The negative impact of illegal drugs including social problems, health problems and financial problems are well-publicised and often felt more keenly because they are close to home. But fewer people, especially those whose lifestyles embrace using illegal drugs, are inclined to view the bigger picture, part of which is the devastating effect of coca, opium and marijuana production on one of the world’s most precious resources the Amazon rainforest.

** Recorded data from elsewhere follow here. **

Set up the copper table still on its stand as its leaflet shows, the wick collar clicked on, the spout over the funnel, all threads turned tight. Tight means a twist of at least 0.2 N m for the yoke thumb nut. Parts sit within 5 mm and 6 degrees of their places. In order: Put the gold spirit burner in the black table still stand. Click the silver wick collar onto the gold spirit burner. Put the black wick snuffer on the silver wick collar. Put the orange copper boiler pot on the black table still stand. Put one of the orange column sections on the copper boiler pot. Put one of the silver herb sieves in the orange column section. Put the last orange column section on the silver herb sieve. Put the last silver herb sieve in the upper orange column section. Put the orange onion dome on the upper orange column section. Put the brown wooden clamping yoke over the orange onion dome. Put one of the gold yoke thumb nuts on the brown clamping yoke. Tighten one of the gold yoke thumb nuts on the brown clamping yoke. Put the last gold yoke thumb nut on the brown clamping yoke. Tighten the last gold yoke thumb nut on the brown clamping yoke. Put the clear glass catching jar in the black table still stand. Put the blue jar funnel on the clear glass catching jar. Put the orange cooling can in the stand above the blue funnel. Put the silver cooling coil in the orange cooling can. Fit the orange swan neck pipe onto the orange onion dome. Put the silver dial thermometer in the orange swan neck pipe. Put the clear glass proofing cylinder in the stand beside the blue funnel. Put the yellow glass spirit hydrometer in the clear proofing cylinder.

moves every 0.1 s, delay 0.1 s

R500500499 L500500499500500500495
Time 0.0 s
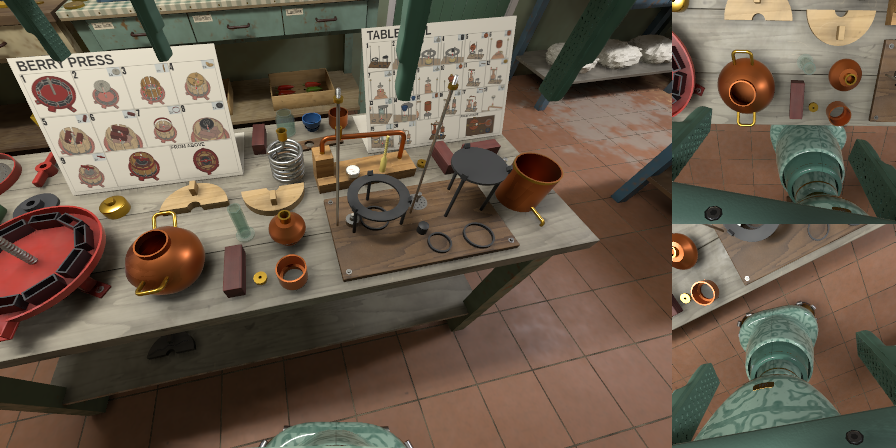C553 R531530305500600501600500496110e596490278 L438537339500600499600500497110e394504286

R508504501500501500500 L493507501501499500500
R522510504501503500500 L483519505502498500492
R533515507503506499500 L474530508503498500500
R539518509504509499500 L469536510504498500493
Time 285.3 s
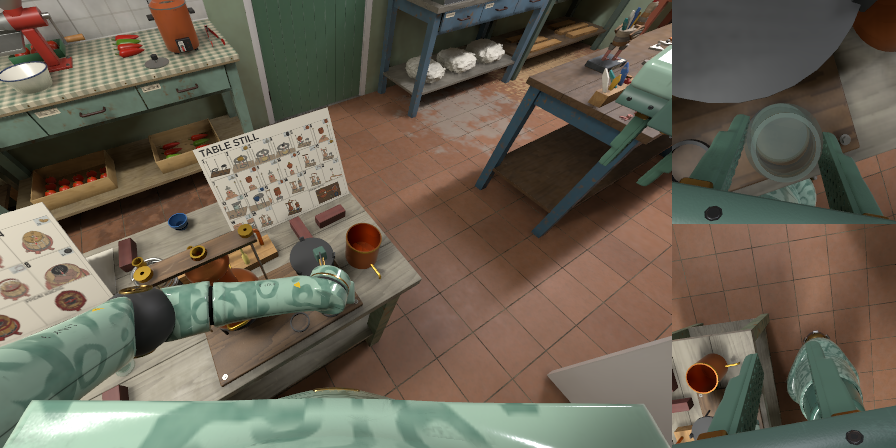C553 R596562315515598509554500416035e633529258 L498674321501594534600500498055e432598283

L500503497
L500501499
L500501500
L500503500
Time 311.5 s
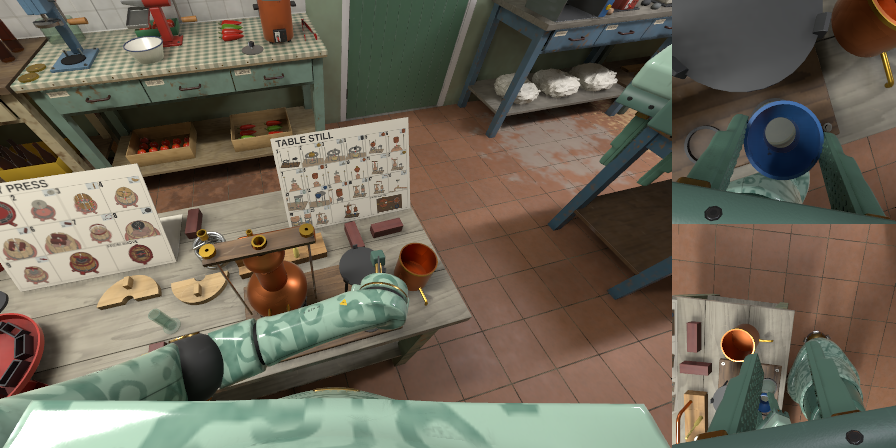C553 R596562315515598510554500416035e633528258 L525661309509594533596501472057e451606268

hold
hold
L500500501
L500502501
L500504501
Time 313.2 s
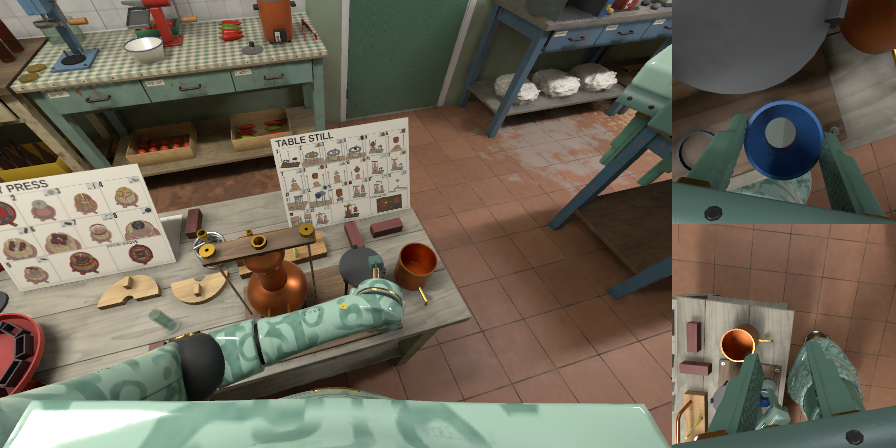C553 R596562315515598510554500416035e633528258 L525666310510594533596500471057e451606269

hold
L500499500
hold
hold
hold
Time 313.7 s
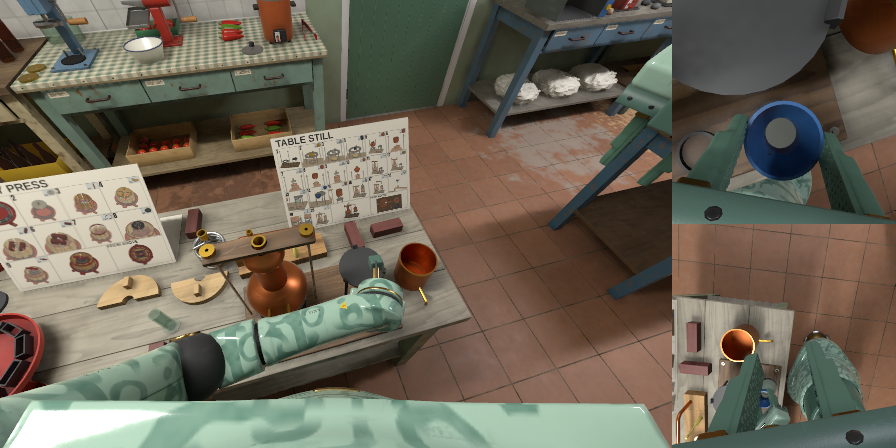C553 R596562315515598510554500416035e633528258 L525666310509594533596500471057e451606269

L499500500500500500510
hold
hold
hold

The Amazon Rainforest covers over a billion acres, covering areas in Brazil, Venezuela, Colombia and the Eastern Andean region of Ecuador and Peru.

This rich and precious natural resource is known as the “Lungs of our Planet”, with more than 20 percent of the world’s oxygen being produced in the Amazon Rainforest. Over half of the world’s estimated 10 million species of plants, animals and insects live in the tropical rainforests and more than 25 percent of the active ingredients found in modern cancer-fighting drugs come from organisms found only in the rainforest. Twenty percent of the globe’s fresh water is found in the Amazon Basin.

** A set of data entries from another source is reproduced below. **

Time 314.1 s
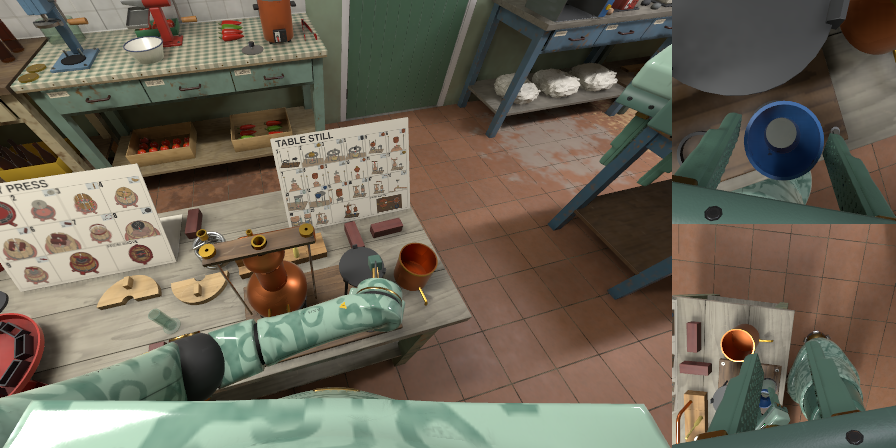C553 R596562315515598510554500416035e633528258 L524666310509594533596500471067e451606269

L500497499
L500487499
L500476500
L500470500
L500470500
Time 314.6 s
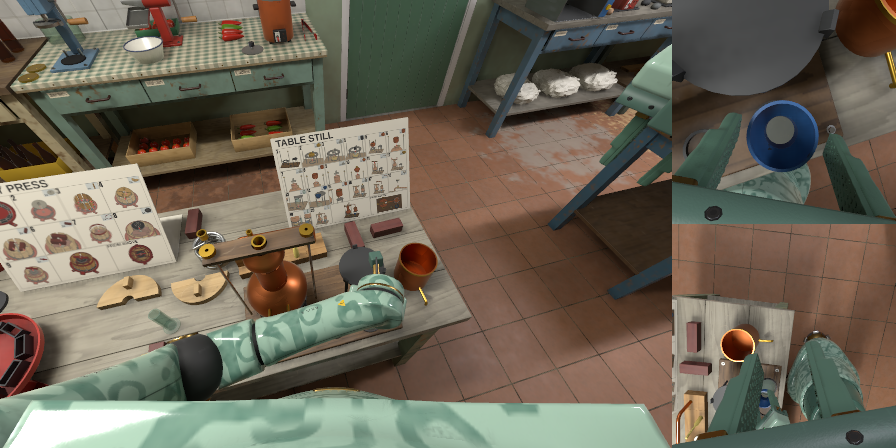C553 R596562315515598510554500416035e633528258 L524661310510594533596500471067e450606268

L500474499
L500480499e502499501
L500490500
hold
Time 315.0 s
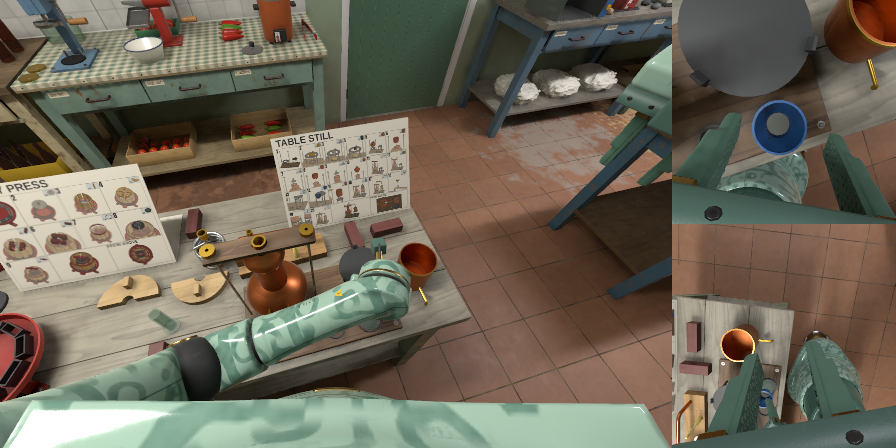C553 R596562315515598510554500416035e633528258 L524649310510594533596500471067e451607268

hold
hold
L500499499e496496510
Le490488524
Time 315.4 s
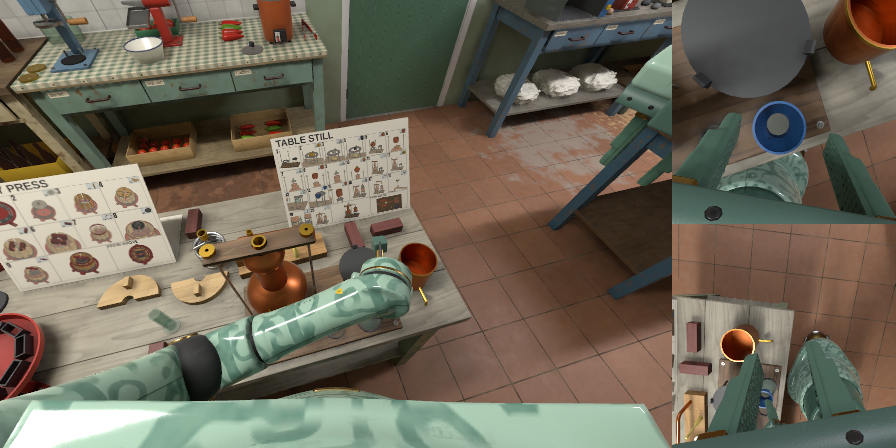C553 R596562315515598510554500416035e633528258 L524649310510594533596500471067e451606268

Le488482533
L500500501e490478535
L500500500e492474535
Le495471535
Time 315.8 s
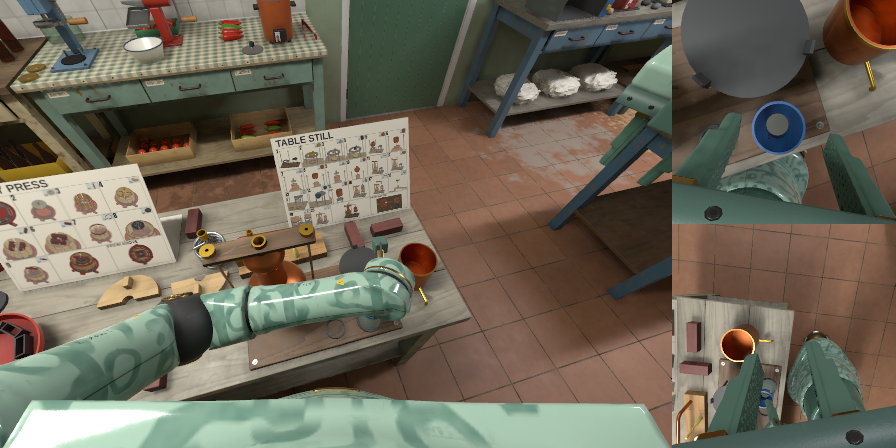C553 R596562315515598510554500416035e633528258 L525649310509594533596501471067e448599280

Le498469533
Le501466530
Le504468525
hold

That is the good news. The bad news is that man is systematically destroying it, through, amongst other things, production of illicit drugs which is causing mass de-forestation, pollution of waterways, erosion and global climate change.

It is estimated that plantations in the Peruvian Amazon have increased sevenfold during the last 15 years, with coca plants being the largest crop under cultivation to meet the increasing demand for cocaine in Europe and the USA.

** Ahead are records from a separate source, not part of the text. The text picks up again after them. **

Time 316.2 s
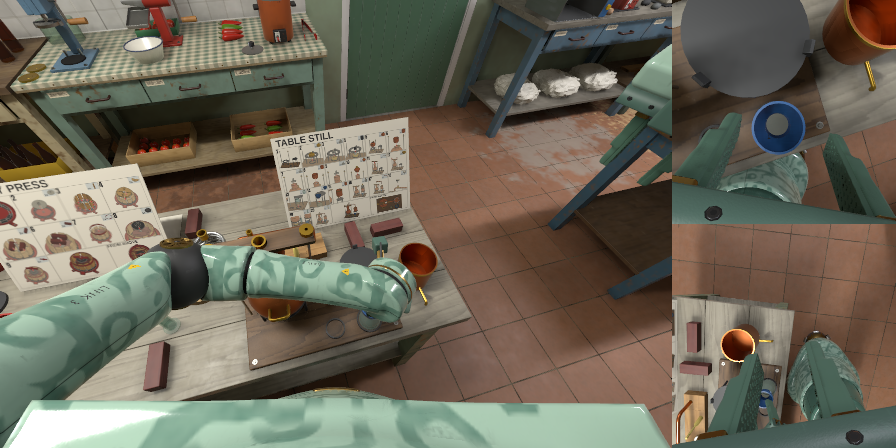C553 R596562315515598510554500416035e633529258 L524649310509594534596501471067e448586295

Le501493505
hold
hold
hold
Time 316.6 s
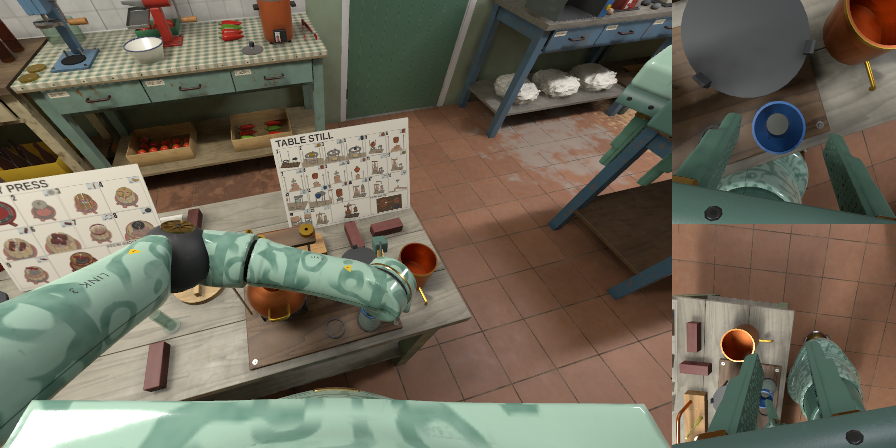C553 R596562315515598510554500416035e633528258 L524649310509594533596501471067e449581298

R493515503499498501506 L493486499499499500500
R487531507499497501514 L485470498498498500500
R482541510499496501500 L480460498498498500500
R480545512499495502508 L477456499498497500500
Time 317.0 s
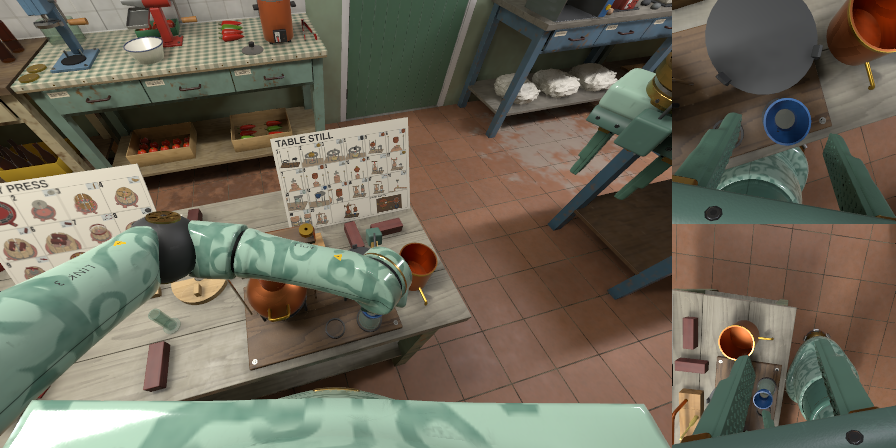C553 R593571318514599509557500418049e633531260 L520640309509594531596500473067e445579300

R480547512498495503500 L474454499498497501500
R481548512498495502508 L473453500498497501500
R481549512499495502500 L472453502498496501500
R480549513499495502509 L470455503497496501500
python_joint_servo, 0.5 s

Over the past twenty years, approximately 5.9 million acres of rain forest have been lost to drug production fields in the Andean regions of Peru, Bolivia and Colombia. To make just one gram of cocaine requires almost 300 grams of dried coca leaves.

To produce a 2.5 acre crop of coca plants, approximately 10 acres of forest must be cleared or burned (how’s that for a carbon footprint), causing air pollution, loss of habitat to thousands of plant and animal species, and soil erosion. The award-winning scientist and expert in biodiversity, Dr Edward O. Wilson, estimates that 50,000 animal and plant species per year are being lost to deforestation.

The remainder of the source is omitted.